Les administrateurs pourraient également être intéressés par cet avis expliquant le problème publié par Astral Security, qui gère astral-tokio-tar. Le bogue a été découvert en juillet et divulgué le même mois aux responsables de toutes les bibliothèques, à la Rust Foundation et à un certain nombre de projets. Il a été convenu que les détails ne seraient pas divulgués avant cette semaine. Étant donné que le fork le plus populaire, tokio-tar, qui cumule plus de 5 millions de téléchargements sur crates.io, ne semble plus faire l'objet d'une maintenance active, Edera a coordonné une divulgation décentralisée à travers la lignée complexe des forks.
Conséquences possibles
Selon Edera, cette vulnérabilité est un défaut de désynchronisation qui permet à un cybercriminel « d'introduire clandestinement » des entrées d'archive supplémentaires dans les extractions TAR. Elle se produit lors du traitement de fichiers TAR imbriqués qui présentent une incompatibilité spécifique entre leurs en-têtes étendus PAX et leurs en-têtes ustar. La faille provient de la logique incohérente du parseur lors de la détermination des limites des données des fichiers.

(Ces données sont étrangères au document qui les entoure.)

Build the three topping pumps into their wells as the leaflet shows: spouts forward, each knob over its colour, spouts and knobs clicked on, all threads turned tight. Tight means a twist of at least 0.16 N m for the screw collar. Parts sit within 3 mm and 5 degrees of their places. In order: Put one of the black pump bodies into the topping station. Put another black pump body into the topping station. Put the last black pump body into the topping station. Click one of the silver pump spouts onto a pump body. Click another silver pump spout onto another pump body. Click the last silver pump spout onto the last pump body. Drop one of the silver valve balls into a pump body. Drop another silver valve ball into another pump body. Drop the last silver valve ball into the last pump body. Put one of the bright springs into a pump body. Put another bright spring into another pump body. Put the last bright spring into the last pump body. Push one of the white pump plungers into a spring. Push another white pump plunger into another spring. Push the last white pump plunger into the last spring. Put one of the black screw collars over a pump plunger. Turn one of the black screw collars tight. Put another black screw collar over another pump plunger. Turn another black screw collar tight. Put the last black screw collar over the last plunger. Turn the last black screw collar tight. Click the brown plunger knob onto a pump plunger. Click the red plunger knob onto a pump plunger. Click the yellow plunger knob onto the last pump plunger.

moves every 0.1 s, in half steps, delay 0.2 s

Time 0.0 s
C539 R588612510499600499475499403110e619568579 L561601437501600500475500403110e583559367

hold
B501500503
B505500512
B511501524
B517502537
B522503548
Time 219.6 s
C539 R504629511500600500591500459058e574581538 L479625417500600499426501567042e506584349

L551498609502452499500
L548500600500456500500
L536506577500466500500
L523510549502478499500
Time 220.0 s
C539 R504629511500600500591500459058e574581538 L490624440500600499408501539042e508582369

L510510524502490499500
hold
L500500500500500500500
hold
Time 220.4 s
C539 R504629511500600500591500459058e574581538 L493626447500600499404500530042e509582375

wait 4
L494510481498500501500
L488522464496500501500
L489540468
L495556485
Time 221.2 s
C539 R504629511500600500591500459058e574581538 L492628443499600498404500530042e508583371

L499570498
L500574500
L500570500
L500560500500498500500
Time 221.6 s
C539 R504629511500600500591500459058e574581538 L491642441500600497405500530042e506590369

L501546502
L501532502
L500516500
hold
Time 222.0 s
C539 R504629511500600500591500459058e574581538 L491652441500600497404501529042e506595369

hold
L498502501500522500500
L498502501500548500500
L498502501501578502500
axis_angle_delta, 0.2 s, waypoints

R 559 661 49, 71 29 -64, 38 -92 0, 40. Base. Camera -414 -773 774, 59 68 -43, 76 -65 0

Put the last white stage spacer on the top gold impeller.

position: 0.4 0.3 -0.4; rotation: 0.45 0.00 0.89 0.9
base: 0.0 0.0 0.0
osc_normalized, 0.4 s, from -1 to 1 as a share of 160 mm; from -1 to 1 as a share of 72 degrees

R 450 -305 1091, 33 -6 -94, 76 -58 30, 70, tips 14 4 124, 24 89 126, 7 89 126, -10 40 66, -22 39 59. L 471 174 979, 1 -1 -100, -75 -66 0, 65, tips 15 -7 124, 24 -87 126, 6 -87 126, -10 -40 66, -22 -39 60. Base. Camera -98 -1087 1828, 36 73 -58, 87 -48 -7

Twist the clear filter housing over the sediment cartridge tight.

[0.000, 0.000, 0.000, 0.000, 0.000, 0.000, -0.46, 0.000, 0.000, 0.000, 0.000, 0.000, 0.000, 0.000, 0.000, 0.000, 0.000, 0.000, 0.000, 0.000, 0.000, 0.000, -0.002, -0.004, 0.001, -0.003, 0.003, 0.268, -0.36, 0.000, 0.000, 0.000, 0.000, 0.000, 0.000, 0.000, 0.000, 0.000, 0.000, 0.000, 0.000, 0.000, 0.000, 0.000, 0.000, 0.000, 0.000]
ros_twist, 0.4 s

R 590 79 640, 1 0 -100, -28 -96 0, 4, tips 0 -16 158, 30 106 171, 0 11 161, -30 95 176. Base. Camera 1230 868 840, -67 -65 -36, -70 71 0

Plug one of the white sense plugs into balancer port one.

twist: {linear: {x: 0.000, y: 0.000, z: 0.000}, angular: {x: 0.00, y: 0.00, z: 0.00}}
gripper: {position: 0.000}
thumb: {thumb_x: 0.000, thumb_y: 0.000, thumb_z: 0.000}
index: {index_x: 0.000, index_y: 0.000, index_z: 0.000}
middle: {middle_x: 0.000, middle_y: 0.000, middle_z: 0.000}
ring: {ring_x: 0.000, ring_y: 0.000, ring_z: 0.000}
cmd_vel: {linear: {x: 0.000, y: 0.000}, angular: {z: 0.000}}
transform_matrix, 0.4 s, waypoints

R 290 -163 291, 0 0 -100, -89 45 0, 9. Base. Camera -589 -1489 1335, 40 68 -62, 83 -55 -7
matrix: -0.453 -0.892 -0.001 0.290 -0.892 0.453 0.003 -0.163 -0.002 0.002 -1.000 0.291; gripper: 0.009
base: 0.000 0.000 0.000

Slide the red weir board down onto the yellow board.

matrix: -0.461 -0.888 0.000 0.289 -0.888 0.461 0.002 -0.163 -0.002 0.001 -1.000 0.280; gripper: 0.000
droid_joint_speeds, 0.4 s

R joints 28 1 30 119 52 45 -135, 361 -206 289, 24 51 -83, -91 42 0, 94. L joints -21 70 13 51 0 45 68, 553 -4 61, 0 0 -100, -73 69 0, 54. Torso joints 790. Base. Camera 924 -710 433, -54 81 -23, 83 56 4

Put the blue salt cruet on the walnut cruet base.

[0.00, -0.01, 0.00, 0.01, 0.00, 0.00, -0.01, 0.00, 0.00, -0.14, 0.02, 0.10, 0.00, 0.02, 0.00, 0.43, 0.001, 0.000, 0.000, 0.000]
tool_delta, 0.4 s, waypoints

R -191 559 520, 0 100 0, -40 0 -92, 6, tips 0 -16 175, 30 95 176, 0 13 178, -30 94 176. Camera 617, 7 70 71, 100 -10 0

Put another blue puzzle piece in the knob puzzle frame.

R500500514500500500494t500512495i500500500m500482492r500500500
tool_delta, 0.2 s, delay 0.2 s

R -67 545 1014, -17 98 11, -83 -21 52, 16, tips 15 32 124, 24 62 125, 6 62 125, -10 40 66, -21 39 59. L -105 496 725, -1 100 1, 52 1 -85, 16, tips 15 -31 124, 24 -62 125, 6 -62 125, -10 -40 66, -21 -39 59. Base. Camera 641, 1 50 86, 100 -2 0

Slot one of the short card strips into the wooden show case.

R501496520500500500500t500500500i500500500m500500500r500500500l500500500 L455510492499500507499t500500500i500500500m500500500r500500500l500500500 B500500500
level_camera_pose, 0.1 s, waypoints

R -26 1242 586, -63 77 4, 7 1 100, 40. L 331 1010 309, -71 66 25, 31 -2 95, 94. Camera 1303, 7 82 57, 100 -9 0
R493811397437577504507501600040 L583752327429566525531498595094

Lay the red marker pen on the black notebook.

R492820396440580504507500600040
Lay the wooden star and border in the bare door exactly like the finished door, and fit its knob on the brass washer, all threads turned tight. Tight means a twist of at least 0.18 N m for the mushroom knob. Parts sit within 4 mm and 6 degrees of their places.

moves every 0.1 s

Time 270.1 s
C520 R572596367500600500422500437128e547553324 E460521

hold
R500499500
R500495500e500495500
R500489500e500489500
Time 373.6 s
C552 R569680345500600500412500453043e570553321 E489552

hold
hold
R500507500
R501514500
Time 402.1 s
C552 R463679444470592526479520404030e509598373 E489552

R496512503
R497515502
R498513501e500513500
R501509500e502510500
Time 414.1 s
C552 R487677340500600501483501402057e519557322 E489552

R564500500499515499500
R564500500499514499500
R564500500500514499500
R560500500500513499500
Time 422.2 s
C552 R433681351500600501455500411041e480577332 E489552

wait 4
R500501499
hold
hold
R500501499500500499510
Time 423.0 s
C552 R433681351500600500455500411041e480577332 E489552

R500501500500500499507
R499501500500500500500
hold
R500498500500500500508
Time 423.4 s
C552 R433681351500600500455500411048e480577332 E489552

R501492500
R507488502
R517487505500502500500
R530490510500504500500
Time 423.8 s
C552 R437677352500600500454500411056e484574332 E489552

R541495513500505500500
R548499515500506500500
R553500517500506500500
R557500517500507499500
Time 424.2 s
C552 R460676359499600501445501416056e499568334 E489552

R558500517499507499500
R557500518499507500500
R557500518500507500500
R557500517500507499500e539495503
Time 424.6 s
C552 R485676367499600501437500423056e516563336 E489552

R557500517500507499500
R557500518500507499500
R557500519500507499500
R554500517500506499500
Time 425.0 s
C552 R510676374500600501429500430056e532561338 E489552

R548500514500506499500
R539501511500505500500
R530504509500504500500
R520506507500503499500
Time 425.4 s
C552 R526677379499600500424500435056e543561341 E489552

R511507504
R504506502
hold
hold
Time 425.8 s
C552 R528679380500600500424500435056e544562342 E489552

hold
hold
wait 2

Parmi les scénarios d'infection possibles décrits par Edera, on peut citer :
- une attaque contre les gestionnaires de paquets Python utilisant tokio-tar. Un pirate télécharge un paquet malveillant sur le référentiel open source PyPI, à partir duquel les développeurs téléchargent des utilitaires. Le conteneur TAR externe du paquet contient un fichier légitime, mais le TAR interne caché contient un fichier malveillant qui détourne le backend de compilation. Ce TAR interne caché introduit des fichiers inattendus ou écrasés, ce qui compromet l'environnement de test et pollue la chaîne d'approvisionnement ;
- une attaque contre tout système comportant des phases distinctes de « scan/approbation ». Un scanner de sécurité analyse le TAR externe, qui est propre, et approuve son ensemble de fichiers limité. Cependant, le processus d'extraction utilisant la bibliothèque vulnérable extrait des fichiers supplémentaires, non approuvés et non analysés du fichier TAR interne, ce qui entraîne un contournement des contrôles de sécurité et une violation de la politique.
Les développeurs Rust affirment que ce langage crée des applications en mémoire sécurisées, mais selon les chercheurs d'Edera, « la découverte de TARmageddon nous rappelle de manière importante que Rust n'est pas une solution miracle ». Le rapport souligne que « le langage ne supprime pas les erreurs logiques, et cette incohérence d'analyse est fondamentalement un défaut logique. Les développeurs doivent rester vigilants face à toutes les catégories de vulnérabilités, quel que soit le langage utilisé. » Le rapport rappelle également les dangers liés à l'utilisation de bibliothèques open source non maintenues dans le code.